Question

Let $P=(\frac{1}{x_p},p),Q=(\frac{1}{x_q},q)$ and $R=(\frac{1}{x_r},r)$, where $x_k\ne 0$ denotes the $k^{th}$term of an H.P. for $k\in N$. If the area formed by the points $P,Q$ and $R$ is $\lambda pqr$ sq. units, then the value of $\lambda$ is

Answer 1

If $x_k$ is $k^{th}$ term of a H.P., then
$\frac{1}{x_k}$ is $k^{th}$ term of an A.P.
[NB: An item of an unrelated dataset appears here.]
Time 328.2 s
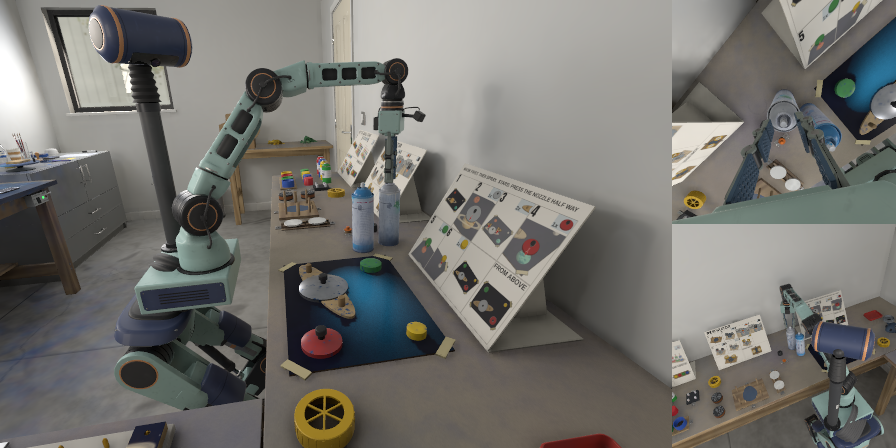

Now, assuming $A$ and $D$ be the first term and common difference for corresponding A.P., we get
$\frac{1}{x_p}=A+(p-1)D\frac{1}{x_q}=A+(q-1)D\frac{1}{x_r}=A+(r-1)D$

Now, the area of the $△PQR$
$=\frac{1}{2}\left|\begin{array}{cccc}{x}_1& x_2& x_3& x_1\\ y_1& y_2& y_3& y_1\end{array}\right|=\frac{1}{2}\left|\begin{array}{cccc}\frac{1}{x_p}& \frac{1}{x_q}& \frac{1}{x_r}& \frac{1}{x_p}\\ p& q& r& p\end{array}\right|=\frac{1}{2}|(\frac{q}{x_p}-\frac{p}{x_q})+(\frac{r}{x_q}-\frac{q}{x_r})+(\frac{p}{x_r}-\frac{r}{x_p})|=\frac{1}{2}\left|\frac{1}{x_p}\right(q-r)+\frac{1}{x_q}(r-p)+\frac{1}{x_r}(p-q\left)\right|=\frac{1}{2}\left|\right\{A+(p-1)D\left\}\right(q-r)+\{A+(q-1)D\left\}\right(r-p)+\{A+(r-1)D\left\}\right(p-q\left)\right|=\frac{1}{2}|A\times \left(0\right)+D\left[\right(p-1\left)\right(q-r)+(q-1\left)\right(r-p)+(r-1\left)\right(p-q\left)\right]|=0\Rightarrow \lambda \left(pqr\right)=0\therefore \lambda =0(\because pqr\ne 0)$